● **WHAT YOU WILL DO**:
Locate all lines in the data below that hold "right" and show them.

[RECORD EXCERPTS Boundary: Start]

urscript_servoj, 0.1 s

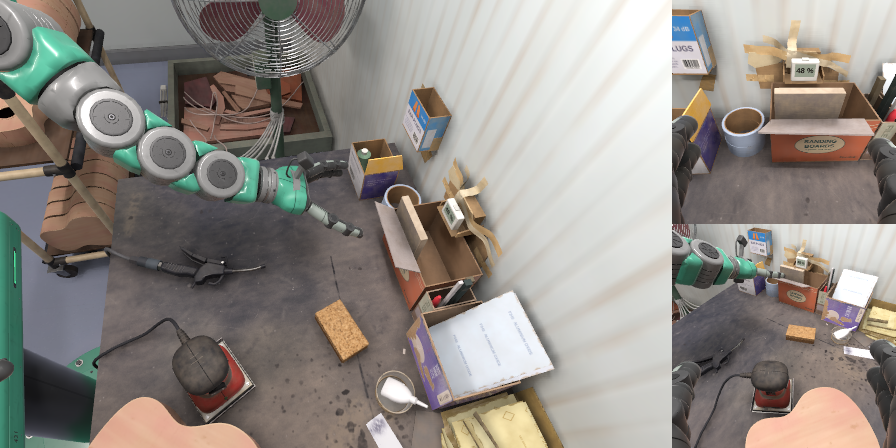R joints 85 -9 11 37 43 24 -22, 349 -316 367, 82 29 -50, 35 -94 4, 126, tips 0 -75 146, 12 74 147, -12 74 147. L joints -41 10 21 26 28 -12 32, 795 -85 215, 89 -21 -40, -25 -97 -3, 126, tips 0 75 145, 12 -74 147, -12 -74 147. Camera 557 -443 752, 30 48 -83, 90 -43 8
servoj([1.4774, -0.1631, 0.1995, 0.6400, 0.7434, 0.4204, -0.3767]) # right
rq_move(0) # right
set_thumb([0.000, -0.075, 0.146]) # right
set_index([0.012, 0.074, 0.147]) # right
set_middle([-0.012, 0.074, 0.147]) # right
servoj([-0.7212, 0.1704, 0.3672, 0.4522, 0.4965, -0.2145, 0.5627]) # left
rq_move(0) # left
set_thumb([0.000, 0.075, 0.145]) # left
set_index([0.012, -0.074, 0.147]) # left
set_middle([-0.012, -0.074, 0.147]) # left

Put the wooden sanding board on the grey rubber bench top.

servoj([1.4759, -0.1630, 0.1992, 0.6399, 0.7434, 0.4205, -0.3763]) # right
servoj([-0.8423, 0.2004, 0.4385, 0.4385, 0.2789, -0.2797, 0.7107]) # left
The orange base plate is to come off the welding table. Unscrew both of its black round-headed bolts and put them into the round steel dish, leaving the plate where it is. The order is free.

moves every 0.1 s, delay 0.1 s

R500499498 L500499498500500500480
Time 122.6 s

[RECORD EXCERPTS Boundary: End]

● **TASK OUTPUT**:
servoj([1.4774, -0.1631, 0.1995, 0.6400, 0.7434, 0.4204, -0.3767]) # right
rq_move(0) # right
set_thumb([0.000, -0.075, 0.146]) # right
set_index([0.012, 0.074, 0.147]) # right
set_middle([-0.012, 0.074, 0.147]) # right
servoj([1.4759, -0.1630, 0.1992, 0.6399, 0.7434, 0.4205, -0.3763]) # right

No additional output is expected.